Кин откинулся в кресле, раздраженно поглядывая на серый экран пульта. Он позволил себе увлечься той, кого давно уже нет. Смешно, безрассудно… Но нет ее только здесь. А там, за этим экраном, она живет, дышит, ждет… И другие, забытые души. Может ли тот, кто там побывал, смотреть на них, как на прошлое?
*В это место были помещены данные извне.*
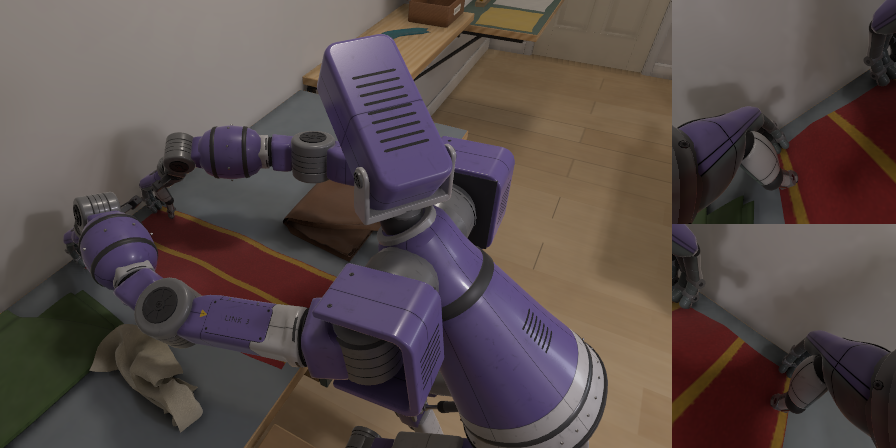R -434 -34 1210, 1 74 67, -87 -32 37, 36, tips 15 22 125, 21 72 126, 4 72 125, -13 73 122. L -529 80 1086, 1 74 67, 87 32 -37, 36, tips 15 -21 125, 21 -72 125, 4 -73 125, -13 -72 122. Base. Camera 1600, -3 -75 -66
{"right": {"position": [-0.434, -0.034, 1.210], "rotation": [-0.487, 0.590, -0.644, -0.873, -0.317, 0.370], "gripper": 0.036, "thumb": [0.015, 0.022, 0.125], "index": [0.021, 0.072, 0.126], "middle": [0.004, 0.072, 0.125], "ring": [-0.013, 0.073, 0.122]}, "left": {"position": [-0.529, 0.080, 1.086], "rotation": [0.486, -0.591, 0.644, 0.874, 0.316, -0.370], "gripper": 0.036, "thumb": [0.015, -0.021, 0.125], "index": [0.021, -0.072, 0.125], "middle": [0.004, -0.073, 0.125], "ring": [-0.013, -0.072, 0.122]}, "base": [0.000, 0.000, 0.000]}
Жестокую шутку играет с людьми Время. И разум не в ладах с сердцем… Легко тебе, Ника. Ты шагнула вперед, не колеблясь, поверив, что призраки оживают. И не было страха в тебе… А как поступить ему, отягощенному знанием? Что выбрать — тебя или целый мир? Твоя любовь дорого стоит… Но стоит ли Кин этой любви?..
Дежурство кончилось. Сдав вахту, он слонялся по пустым коридорам института, надеясь все же проникнуть в заветную лабораторию. Но она для него теперь — запретная зона. Колодец Времени закрыт наглухо. Таким, как Кин, нарушителям порядка, нет туда дороги…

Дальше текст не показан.